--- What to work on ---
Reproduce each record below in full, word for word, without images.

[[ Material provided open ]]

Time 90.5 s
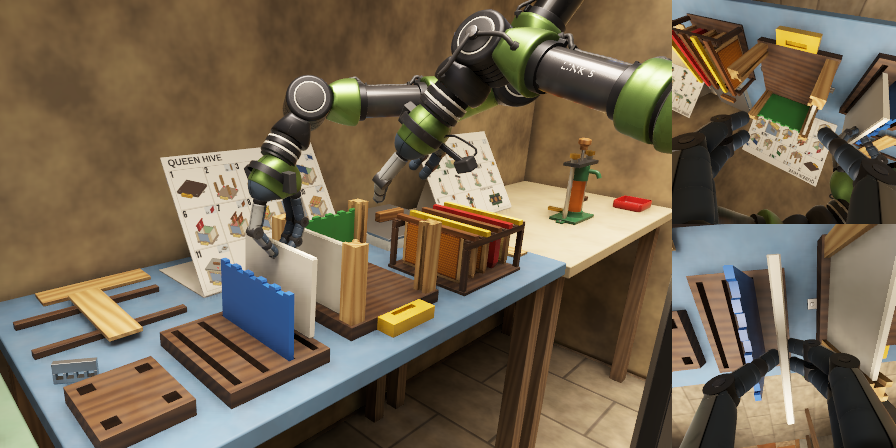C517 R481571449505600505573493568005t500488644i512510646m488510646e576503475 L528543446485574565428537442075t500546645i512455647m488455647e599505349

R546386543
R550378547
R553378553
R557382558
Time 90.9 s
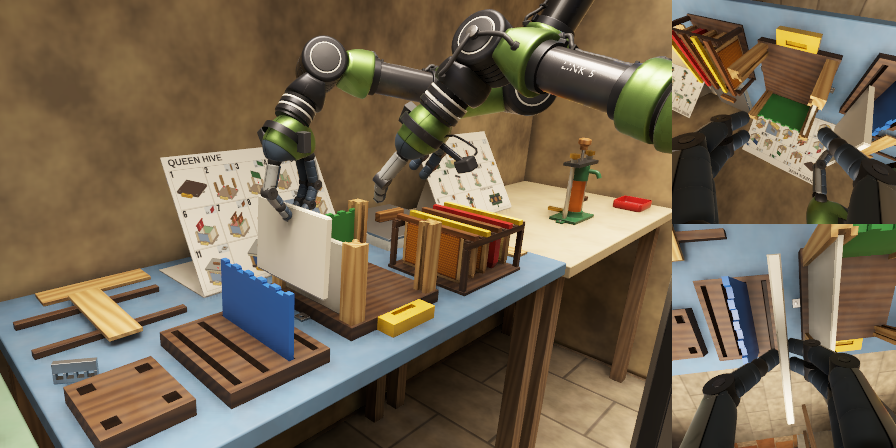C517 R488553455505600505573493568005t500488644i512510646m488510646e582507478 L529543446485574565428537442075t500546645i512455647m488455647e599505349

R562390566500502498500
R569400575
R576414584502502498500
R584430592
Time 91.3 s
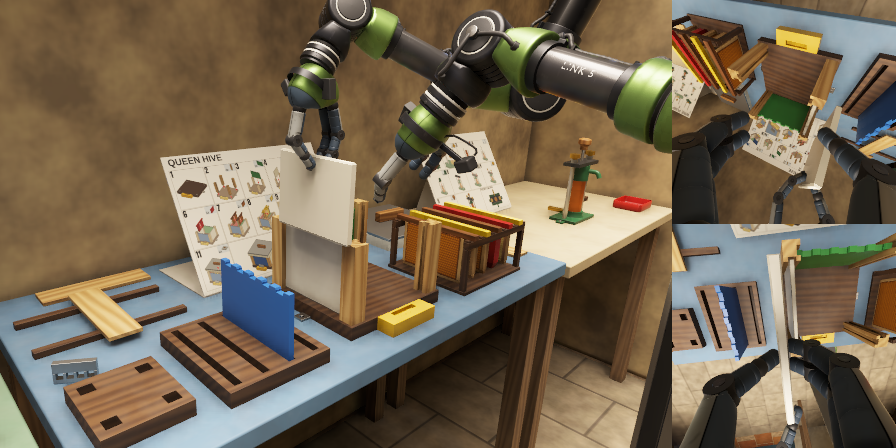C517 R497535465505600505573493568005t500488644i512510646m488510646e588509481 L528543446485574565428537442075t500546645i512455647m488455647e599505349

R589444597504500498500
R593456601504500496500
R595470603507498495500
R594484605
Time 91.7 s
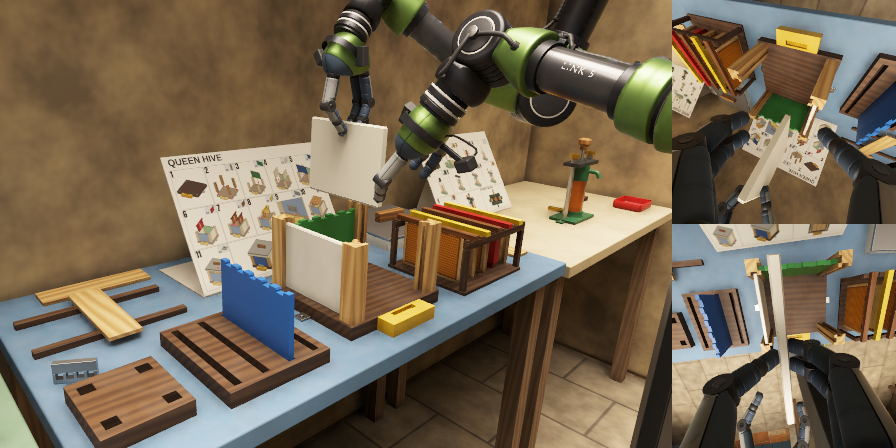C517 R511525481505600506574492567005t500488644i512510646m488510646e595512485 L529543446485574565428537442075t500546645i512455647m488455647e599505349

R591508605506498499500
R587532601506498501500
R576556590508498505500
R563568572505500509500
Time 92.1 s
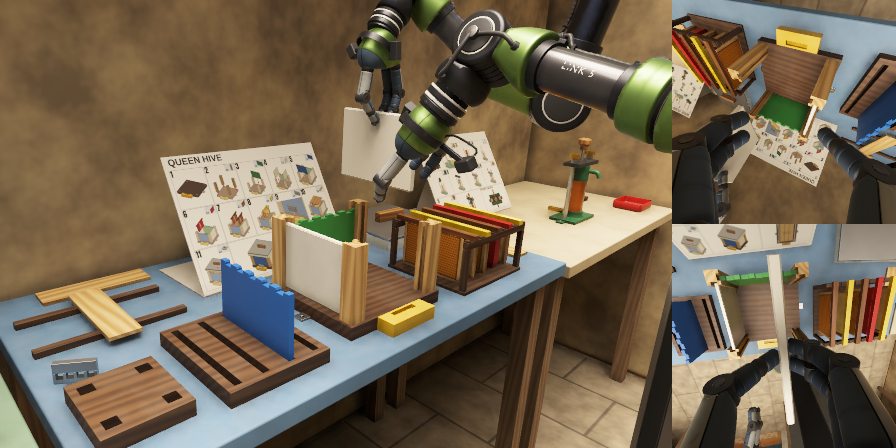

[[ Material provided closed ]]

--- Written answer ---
Time 90.5 s
C517 R481571449505600505573493568005t500488644i512510646m488510646e576503475 L528543446485574565428537442075t500546645i512455647m488455647e599505349

R546386543
R550378547
R553378553
R557382558
Time 90.9 s
C517 R488553455505600505573493568005t500488644i512510646m488510646e582507478 L529543446485574565428537442075t500546645i512455647m488455647e599505349

R562390566500502498500
R569400575
R576414584502502498500
R584430592
Time 91.3 s
C517 R497535465505600505573493568005t500488644i512510646m488510646e588509481 L528543446485574565428537442075t500546645i512455647m488455647e599505349

R589444597504500498500
R593456601504500496500
R595470603507498495500
R594484605
Time 91.7 s
C517 R511525481505600506574492567005t500488644i512510646m488510646e595512485 L529543446485574565428537442075t500546645i512455647m488455647e599505349

R591508605506498499500
R587532601506498501500
R576556590508498505500
R563568572505500509500
Time 92.1 s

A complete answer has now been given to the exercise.